Cotto: “Madison Square Garden for me, New York for me, it’s like home. And I know that’s going to be a huge Puerto Rican night, the night of December 3.”
Margarito: “The square is always the same in any ring. It’ll just be me and him. I’m going to come out with my hand raised as champion of the world.”
Good stare down:
Miguel Cotto vs. Antonio Margarito 2-Los Angeles Press Conference Highlights
Questions to be answered?
Is Cotto the same fighter after brutal losses to Margarito and Pacman? I have heard some interesting things on the boxing grapevine that say he isn’t. Which is really a shame if Margarito used loaded gloves.
Is Margarito the same fighter? After all, he hasn’t really set the world on fire after his “win” over Cotto. He got destroyed by Sugar Shane Mosley and Manny Pacquiao, and has had just one win over Roberto Garcia.
How is Margarito’s eye? Only the fight will answer this one. Margarito says, “As you can see, we keep training like it’s nothing. My eye is in perfect condition, it’s fine. If it weren’t in perfect condition, believe me, I wouldn’t fight.”
How is Cotto’s emotional state? Personally, I think he is convinced that the reason he lost the first fight was cheating. However, that resolve will be tested in rounds 6-12. Cotto says, “No matter what, I’m preparing myself to beat Margarito’s ass. He played with my health. I’m going to play with his.”

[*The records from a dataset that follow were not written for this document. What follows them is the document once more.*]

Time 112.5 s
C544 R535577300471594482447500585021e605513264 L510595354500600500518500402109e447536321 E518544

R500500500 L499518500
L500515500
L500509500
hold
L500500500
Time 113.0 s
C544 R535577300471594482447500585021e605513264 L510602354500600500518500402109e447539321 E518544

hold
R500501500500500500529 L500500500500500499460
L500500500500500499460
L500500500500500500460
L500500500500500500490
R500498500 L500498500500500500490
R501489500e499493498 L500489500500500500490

Cotto: “I don’t have any respect for him. And I’m going to take advantage of his eye like he took advantage of the plaster.”

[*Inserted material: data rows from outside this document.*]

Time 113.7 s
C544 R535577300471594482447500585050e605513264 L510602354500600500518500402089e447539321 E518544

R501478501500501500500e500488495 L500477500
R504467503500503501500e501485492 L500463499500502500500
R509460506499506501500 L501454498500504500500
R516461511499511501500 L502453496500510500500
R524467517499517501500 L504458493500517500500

Margarito: “Fuck Cotto (or “Cotto can go to hell, depending on how you translate it). If he thinks that I had plaster, it will hurt like I was using plaster. And he will know it.”
It is safe to say that these guys hate each other. And we have potentially the biggest blood war on our hands this Saturday.
I really think this one will be a slaughter house floor for however long it lasts.
If I was betting, I would bet on the underdog. This fight is razor close on paper.
I typically don’t pick sides in boxing matches, I usually just root for what is best for Boxing.
However in this one, you have to want Cotto to get revenge and redemption.
And I guess that would be the best outcome for Boxing as well.
So f*ck it, he is my (first time) biased prediction:
Cotto by bloody and brutal, close Unanimous Decision.
Pacquiao as an asserted favorite to retain his welterweight title. Currently, he has been installed as a -800 favorite to win. Clottey assumes the underdog role, going off at +500.
Don’t think this one is going to be easy for Pac Man. Fighters from Ghana are legit. Check out Azumah Nelson and Ike Quartey for the data sheets.
In fact, I think Clottey has a pretty good shot a winning this fight. His size, defense, chin, strength and toughness are going to give Pacquiao fits. It is still pretty difficult to envision Pac Man losing with the roll he is on. A roll not seen since Mike Tyson was steamrolling pre-Buster Douglas. And I don’t mean E-tabs either.
That being said, Clottey will need a knockout. There is no shot he will get a decision in this one with Manny Pacquiao VS Floyd Mayweather Jr. on the horizon.
G Manifesto Hall of Fame member, Angelo Dundee on:
On what it was like working with Muhammad Ali:
“It was like going to a party every other day. It just was a tease, like I’ll give you a little insight. Everybody says Drew Brown. Drew Brown had met Muhammad in New York and then Muhammad comes back from New York and he’s training for a fight. He says, ‘Ang’—he’s training for the (Sonny) Liston fight—he says, ‘Ang, I’m bringing Drew Brown down here.’ I said, ‘What for?’. He said, ‘He makes me laugh.’ I said, ‘Okay!’”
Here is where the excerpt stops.